The War of the Peters was brutal, led to enormous destruction, and displaced up to 60,000 people. Many civilians fled to Bahr el Ghazal, and although hunger and disease spread among the refugees, most subsequently chose to stay as their old homes had been destroyed. Both sides used scorched earth tactics, and completely destroyed many settlements, including Nhialdiu. Schools were also targeted, and the militants killed, raped, and abducted many civilians. The war also increased lower-level tribal conflicts between the Bul and Dok Nuer. The region became too dangerous for the delivery of humanitarian aid, worsening the civilians' suffering. The Sudanese government and the oil companies benefitted greatly from the War of the Peters, as the inter-rebel fighting allowed them to boost the oil extraction. In turn, the government was able to increase its defense expenditure and acquire new weaponry for the civil war.

Frontlines in June 2001: government control in red, SPDF territory in green, SPLA territory in blue.

Gadet's troops attacked the United Nations relief hub of Nyal inside SPDF territory in February 2001. This almost resulted in a further escalation, as the attack was regarded as breach of an earlier peace agreement between Nuer and Dinka militias that was still partially in effect. In addition, this raid caused tensions in Par's militia. Nyal was traditionally Nyuong Nuer territory, and the Nyuong fighters of Par's force believed that the Dok and Bul were spreading their destructive tribal conflict to Nyuong lands. As a result, a shootout between Nyuong and Dok militants erupted at Par's base in Nyal in early May 2001. Gadet launched another major raid against Bentiu, a center of the regional oil infrastructure, on 8 June 2001. The SPLA-Mainstream used the occasion to warn oil companies to withdraw from Sudan, threatening that they were regarded as military targets by the rebels. The War of the Peters continued until August 2001, when Par and Gadet agreed to a ceasefire. A few months later, Machar came to an understanding with the SPLA leadership and agreed to merge the SPDF with SPLA-Mainstream, whereupon Par and Gadet signed a final peace agreement in Koch in February 2002. Par and his faction joined the SPLA, and he and Gadet formally merged their armies. In contrast, Tito Biel was opposed to joining SPLA-Mainstream, and defected to Matip's militia.

== Aftermath ==
The restoration of a rebel alliance in Unity State resulted in growing insecurity in the Block 5A oilfield.

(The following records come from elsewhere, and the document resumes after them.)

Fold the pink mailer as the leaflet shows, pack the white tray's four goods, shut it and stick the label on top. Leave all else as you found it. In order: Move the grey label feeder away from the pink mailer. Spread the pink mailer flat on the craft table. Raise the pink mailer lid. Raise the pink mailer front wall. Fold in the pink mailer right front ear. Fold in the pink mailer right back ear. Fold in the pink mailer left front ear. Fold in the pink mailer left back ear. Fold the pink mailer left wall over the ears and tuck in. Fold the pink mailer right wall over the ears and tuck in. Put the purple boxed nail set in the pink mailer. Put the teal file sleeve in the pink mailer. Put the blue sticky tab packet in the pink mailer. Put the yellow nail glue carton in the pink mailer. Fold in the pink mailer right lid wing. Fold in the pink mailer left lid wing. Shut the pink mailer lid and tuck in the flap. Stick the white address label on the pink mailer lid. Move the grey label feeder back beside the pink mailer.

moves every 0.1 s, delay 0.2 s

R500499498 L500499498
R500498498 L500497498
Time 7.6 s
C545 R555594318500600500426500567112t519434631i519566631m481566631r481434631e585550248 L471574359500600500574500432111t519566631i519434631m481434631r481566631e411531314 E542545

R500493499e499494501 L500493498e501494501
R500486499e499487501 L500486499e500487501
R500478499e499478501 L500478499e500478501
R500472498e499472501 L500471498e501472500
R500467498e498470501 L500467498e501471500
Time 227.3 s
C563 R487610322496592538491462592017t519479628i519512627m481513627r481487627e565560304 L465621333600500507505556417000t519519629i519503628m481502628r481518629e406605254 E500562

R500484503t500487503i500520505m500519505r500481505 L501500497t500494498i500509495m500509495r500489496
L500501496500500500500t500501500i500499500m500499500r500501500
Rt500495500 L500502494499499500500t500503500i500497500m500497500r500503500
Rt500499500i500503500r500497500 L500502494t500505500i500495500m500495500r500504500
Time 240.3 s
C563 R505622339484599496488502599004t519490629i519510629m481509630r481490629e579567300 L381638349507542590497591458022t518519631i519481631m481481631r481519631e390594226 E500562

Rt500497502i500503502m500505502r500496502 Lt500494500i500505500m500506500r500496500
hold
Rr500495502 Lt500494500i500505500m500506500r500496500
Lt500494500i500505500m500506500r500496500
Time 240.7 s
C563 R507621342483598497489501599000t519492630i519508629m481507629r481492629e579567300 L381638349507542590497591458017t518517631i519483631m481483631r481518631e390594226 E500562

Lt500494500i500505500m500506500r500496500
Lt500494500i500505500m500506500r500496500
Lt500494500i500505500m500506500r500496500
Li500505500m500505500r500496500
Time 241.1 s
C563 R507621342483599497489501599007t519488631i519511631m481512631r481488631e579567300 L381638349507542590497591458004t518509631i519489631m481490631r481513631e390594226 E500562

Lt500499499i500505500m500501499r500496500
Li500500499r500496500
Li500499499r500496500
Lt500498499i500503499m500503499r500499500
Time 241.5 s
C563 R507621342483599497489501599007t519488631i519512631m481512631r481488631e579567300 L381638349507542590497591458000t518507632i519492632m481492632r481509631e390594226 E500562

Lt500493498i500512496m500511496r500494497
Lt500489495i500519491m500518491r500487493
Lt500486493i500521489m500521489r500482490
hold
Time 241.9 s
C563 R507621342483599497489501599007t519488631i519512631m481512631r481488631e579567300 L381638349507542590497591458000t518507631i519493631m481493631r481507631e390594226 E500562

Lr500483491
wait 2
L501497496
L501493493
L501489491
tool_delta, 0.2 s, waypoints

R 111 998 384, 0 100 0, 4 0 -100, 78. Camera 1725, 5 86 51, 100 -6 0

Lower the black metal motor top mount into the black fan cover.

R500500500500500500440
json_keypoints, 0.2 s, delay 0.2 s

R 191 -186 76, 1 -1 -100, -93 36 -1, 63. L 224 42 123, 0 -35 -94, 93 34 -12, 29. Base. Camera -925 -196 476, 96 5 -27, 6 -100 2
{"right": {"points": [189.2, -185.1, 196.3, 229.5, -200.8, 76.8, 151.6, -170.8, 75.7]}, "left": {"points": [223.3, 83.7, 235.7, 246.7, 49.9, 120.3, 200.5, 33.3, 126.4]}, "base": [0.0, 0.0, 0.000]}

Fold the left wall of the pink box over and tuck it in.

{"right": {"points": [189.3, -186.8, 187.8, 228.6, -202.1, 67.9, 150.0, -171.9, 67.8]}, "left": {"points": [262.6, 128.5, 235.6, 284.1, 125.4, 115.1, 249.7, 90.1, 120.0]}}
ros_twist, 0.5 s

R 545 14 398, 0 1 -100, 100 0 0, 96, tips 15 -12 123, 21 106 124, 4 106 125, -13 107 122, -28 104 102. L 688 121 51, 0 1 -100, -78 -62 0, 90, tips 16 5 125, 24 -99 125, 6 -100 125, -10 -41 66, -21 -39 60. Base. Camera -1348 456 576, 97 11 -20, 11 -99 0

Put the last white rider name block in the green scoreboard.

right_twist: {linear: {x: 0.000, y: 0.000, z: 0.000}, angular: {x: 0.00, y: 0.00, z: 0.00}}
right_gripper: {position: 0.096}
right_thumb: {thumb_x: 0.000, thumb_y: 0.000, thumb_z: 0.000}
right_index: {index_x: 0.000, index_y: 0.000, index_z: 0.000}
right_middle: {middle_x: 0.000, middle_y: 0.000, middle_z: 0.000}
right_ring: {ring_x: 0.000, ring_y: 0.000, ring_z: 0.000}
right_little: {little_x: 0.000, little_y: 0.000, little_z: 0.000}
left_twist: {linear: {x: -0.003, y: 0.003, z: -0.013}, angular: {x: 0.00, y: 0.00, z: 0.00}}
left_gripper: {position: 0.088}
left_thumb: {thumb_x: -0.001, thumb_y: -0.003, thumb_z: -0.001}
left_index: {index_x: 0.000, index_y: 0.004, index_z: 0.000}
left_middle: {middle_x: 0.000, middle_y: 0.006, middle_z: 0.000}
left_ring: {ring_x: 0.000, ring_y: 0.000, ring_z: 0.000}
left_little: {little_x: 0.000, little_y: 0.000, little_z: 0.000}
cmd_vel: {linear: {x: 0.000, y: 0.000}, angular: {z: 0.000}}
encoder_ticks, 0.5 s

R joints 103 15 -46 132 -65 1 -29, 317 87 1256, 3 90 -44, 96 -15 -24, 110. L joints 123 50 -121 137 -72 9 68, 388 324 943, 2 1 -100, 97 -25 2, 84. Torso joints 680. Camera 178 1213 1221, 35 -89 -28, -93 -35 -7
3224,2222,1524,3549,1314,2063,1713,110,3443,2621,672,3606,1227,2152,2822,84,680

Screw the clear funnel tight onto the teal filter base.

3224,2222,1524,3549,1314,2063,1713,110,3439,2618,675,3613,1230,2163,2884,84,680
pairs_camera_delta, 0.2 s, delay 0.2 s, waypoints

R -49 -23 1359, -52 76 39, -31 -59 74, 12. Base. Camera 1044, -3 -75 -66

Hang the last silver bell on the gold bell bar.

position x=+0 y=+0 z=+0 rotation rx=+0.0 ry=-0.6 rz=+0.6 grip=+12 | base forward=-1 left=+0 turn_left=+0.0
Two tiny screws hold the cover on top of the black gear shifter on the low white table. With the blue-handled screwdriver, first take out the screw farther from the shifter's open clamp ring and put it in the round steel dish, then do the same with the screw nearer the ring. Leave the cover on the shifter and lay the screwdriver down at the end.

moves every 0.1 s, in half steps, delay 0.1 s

Lundin Petroleum suspended operations at Thar Jath, forcing the government to launch new costly offensives in Unity State in 2002. The offensives proved to be successful enough to serve as a model for other military operations. Fighting continued, and allegiances continued to shift in Unity State. In particular, Gadet would play out the SPLA and the government against each other to gain power, and eventually fully defected back to the pro-government forces. The Second Sudanese Civil War ended in 2005, and South Sudan became independent in 2011. Many issues of the conflict remained unresolved, and most southern warlords such as Gadet continued to maintain their private armies. The warlords occasionally revolted, and South Sudan remained politically unstable. The country descended into another civil war in late 2013. Par and Gadet died during this conflict: The former was killed fighting against his former superior, Machar, while the latter died after a heart attack.